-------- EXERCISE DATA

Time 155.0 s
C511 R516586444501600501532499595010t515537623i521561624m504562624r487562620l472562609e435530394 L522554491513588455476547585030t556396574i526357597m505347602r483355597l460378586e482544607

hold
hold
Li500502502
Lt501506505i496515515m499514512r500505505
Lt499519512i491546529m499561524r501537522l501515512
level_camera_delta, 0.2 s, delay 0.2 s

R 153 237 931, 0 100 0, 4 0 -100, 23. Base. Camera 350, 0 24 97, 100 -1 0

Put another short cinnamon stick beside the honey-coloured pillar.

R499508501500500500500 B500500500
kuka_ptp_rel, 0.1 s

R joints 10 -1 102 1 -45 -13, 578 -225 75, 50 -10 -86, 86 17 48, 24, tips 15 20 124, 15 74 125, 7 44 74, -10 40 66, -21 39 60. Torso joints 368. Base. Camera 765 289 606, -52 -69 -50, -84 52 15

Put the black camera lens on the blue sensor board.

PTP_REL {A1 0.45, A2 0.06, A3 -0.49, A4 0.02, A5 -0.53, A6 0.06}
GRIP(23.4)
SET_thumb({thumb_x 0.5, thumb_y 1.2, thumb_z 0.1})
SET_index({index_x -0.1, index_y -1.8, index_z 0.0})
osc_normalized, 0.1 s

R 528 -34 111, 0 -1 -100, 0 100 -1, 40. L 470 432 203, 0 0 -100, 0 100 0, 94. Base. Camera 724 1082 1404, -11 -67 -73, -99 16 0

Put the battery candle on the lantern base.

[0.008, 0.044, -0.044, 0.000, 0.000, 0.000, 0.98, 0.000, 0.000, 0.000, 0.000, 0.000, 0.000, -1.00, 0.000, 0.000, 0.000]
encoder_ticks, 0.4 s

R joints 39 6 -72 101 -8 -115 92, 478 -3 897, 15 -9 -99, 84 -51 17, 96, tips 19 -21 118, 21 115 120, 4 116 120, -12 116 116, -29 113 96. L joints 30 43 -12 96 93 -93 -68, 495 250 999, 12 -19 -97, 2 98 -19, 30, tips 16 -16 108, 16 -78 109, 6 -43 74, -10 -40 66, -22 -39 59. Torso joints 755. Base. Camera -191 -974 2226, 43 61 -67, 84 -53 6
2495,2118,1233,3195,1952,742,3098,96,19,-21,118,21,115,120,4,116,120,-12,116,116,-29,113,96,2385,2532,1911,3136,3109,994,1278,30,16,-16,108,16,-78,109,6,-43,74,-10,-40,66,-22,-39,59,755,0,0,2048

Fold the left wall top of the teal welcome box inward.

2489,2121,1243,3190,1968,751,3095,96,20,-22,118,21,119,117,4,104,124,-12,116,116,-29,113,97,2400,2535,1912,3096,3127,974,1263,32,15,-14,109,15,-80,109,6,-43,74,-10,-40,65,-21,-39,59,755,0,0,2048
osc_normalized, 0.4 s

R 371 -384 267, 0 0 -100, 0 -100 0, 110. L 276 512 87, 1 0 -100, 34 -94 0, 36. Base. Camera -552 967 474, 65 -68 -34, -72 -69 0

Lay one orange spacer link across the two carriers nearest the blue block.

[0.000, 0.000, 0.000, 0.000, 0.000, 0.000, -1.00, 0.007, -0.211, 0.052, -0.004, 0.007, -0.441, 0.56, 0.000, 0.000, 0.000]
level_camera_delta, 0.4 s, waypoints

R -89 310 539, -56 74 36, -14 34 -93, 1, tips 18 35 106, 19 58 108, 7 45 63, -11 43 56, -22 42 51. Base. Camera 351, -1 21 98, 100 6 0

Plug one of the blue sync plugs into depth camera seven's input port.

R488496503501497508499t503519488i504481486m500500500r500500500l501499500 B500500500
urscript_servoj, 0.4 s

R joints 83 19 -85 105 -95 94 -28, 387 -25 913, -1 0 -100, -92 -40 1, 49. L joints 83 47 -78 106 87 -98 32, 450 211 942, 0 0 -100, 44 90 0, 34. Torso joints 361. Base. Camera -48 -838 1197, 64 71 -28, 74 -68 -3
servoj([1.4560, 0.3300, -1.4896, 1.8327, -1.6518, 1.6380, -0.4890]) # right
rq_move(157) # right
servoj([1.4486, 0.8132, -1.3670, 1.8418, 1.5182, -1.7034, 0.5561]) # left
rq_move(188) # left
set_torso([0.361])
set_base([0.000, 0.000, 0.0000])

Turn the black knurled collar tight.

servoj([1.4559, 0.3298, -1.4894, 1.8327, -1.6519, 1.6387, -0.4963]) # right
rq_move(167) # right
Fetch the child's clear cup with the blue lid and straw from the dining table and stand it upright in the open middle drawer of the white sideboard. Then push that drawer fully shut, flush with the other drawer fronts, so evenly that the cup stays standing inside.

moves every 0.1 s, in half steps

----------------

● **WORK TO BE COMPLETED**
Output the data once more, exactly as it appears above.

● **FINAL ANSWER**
Time 155.0 s
C511 R516586444501600501532499595010t515537623i521561624m504562624r487562620l472562609e435530394 L522554491513588455476547585030t556396574i526357597m505347602r483355597l460378586e482544607

hold
hold
Li500502502
Lt501506505i496515515m499514512r500505505
Lt499519512i491546529m499561524r501537522l501515512
level_camera_delta, 0.2 s, delay 0.2 s

R 153 237 931, 0 100 0, 4 0 -100, 23. Base. Camera 350, 0 24 97, 100 -1 0

Put another short cinnamon stick beside the honey-coloured pillar.

R499508501500500500500 B500500500
kuka_ptp_rel, 0.1 s

R joints 10 -1 102 1 -45 -13, 578 -225 75, 50 -10 -86, 86 17 48, 24, tips 15 20 124, 15 74 125, 7 44 74, -10 40 66, -21 39 60. Torso joints 368. Base. Camera 765 289 606, -52 -69 -50, -84 52 15

Put the black camera lens on the blue sensor board.

PTP_REL {A1 0.45, A2 0.06, A3 -0.49, A4 0.02, A5 -0.53, A6 0.06}
GRIP(23.4)
SET_thumb({thumb_x 0.5, thumb_y 1.2, thumb_z 0.1})
SET_index({index_x -0.1, index_y -1.8, index_z 0.0})
osc_normalized, 0.1 s

R 528 -34 111, 0 -1 -100, 0 100 -1, 40. L 470 432 203, 0 0 -100, 0 100 0, 94. Base. Camera 724 1082 1404, -11 -67 -73, -99 16 0

Put the battery candle on the lantern base.

[0.008, 0.044, -0.044, 0.000, 0.000, 0.000, 0.98, 0.000, 0.000, 0.000, 0.000, 0.000, 0.000, -1.00, 0.000, 0.000, 0.000]
encoder_ticks, 0.4 s

R joints 39 6 -72 101 -8 -115 92, 478 -3 897, 15 -9 -99, 84 -51 17, 96, tips 19 -21 118, 21 115 120, 4 116 120, -12 116 116, -29 113 96. L joints 30 43 -12 96 93 -93 -68, 495 250 999, 12 -19 -97, 2 98 -19, 30, tips 16 -16 108, 16 -78 109, 6 -43 74, -10 -40 66, -22 -39 59. Torso joints 755. Base. Camera -191 -974 2226, 43 61 -67, 84 -53 6
2495,2118,1233,3195,1952,742,3098,96,19,-21,118,21,115,120,4,116,120,-12,116,116,-29,113,96,2385,2532,1911,3136,3109,994,1278,30,16,-16,108,16,-78,109,6,-43,74,-10,-40,66,-22,-39,59,755,0,0,2048

Fold the left wall top of the teal welcome box inward.

2489,2121,1243,3190,1968,751,3095,96,20,-22,118,21,119,117,4,104,124,-12,116,116,-29,113,97,2400,2535,1912,3096,3127,974,1263,32,15,-14,109,15,-80,109,6,-43,74,-10,-40,65,-21,-39,59,755,0,0,2048
osc_normalized, 0.4 s

R 371 -384 267, 0 0 -100, 0 -100 0, 110. L 276 512 87, 1 0 -100, 34 -94 0, 36. Base. Camera -552 967 474, 65 -68 -34, -72 -69 0

Lay one orange spacer link across the two carriers nearest the blue block.

[0.000, 0.000, 0.000, 0.000, 0.000, 0.000, -1.00, 0.007, -0.211, 0.052, -0.004, 0.007, -0.441, 0.56, 0.000, 0.000, 0.000]
level_camera_delta, 0.4 s, waypoints

R -89 310 539, -56 74 36, -14 34 -93, 1, tips 18 35 106, 19 58 108, 7 45 63, -11 43 56, -22 42 51. Base. Camera 351, -1 21 98, 100 6 0

Plug one of the blue sync plugs into depth camera seven's input port.

R488496503501497508499t503519488i504481486m500500500r500500500l501499500 B500500500
urscript_servoj, 0.4 s

R joints 83 19 -85 105 -95 94 -28, 387 -25 913, -1 0 -100, -92 -40 1, 49. L joints 83 47 -78 106 87 -98 32, 450 211 942, 0 0 -100, 44 90 0, 34. Torso joints 361. Base. Camera -48 -838 1197, 64 71 -28, 74 -68 -3
servoj([1.4560, 0.3300, -1.4896, 1.8327, -1.6518, 1.6380, -0.4890]) # right
rq_move(157) # right
servoj([1.4486, 0.8132, -1.3670, 1.8418, 1.5182, -1.7034, 0.5561]) # left
rq_move(188) # left
set_torso([0.361])
set_base([0.000, 0.000, 0.0000])

Turn the black knurled collar tight.

servoj([1.4559, 0.3298, -1.4894, 1.8327, -1.6519, 1.6387, -0.4963]) # right
rq_move(167) # right
Fetch the child's clear cup with the blue lid and straw from the dining table and stand it upright in the open middle drawer of the white sideboard. Then push that drawer fully shut, flush with the other drawer fronts, so evenly that the cup stays standing inside.

moves every 0.1 s, in half steps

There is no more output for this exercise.